World Bank for liberalisation of oilseed sector 

Sangita Shah  
April 12: The World Bank has come out with a five-pronged approach to improve performance of oilseed industry in the country. Among the measures suggested include liberalising imports of oilseed and all edible oils while maintaining current import tariff on edible oils at 20 percent. The bank is also for liberalising exports of vegetable oils and oilseeds and removal of oilseeds complex from the scope of the Essential Commodities Act.

In a report titled-- Indian Oilseed Complex: Capturing Market Opportunities-- the bank has recommended a possible sequence of individual packages of sectoral reforms to a complex transition process much needed to allow the Indian oilseed industry to realise its full potential. The report says piecemeal approaches does not release the untapped potential. A comprehensive strategy characterised by a sequence of packages of internally consistent reforms is essential to lay the foundation for a sustained growth in the Indian oilseed economy.

This include the creation of a truecommon domestic market and the removal of the multiple anachronistic restrictions on private- sector activities which now serve as incentives to profit from cheating.

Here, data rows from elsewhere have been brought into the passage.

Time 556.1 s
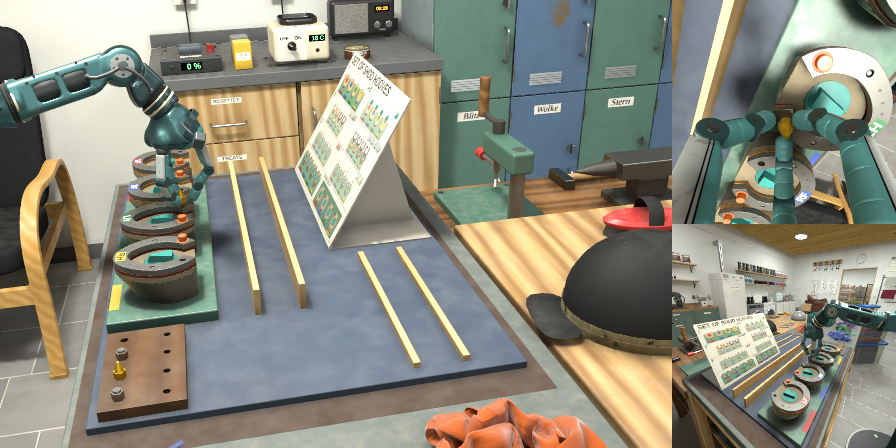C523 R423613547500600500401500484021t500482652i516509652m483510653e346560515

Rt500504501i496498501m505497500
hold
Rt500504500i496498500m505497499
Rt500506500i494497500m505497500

The first set of reforms could begin with fine-tuning the external trade regime, consistent with the World Trade Organisation (WTO) rules, by; extending the export liberalisation to all oilseeds, legislating Intellectual Property Rights (IPR); extending import liberalisation to all edible oils while maintaining current and homogeneous tariffs across all edible oils. The bank report said "establishing the external trade rules and institutions, consistent with WTO rules, to deal with international price spikes; rationalising food labelling regulations, reinforcing monitoring capacity to and raising awareness of health issues by distinguishing product labelling between the traditional pungent mustard-seed oil and healthier rapeseed oil, manufactured from double zero varieties of seeds."

The first set of reforms are easiest to implement since itis only departure from current policies is the liberalisation of oilseeds exports, which will not affect the high natural barriers blocking any sudden wave of exports.

Rather it would provide a badly needed floor to the local market, protecting farmers from having to bear the brunt of any squeezes on Indian processors margins, the report contends. The second set of actions would modernise domestic trade and processing policy by removing oilseed complexes from the scope of the EC Act, removing the oilseeds complex permanently from the scope of the RBI's Selective Credit Control Policy and promoting the use of warehouse receipts.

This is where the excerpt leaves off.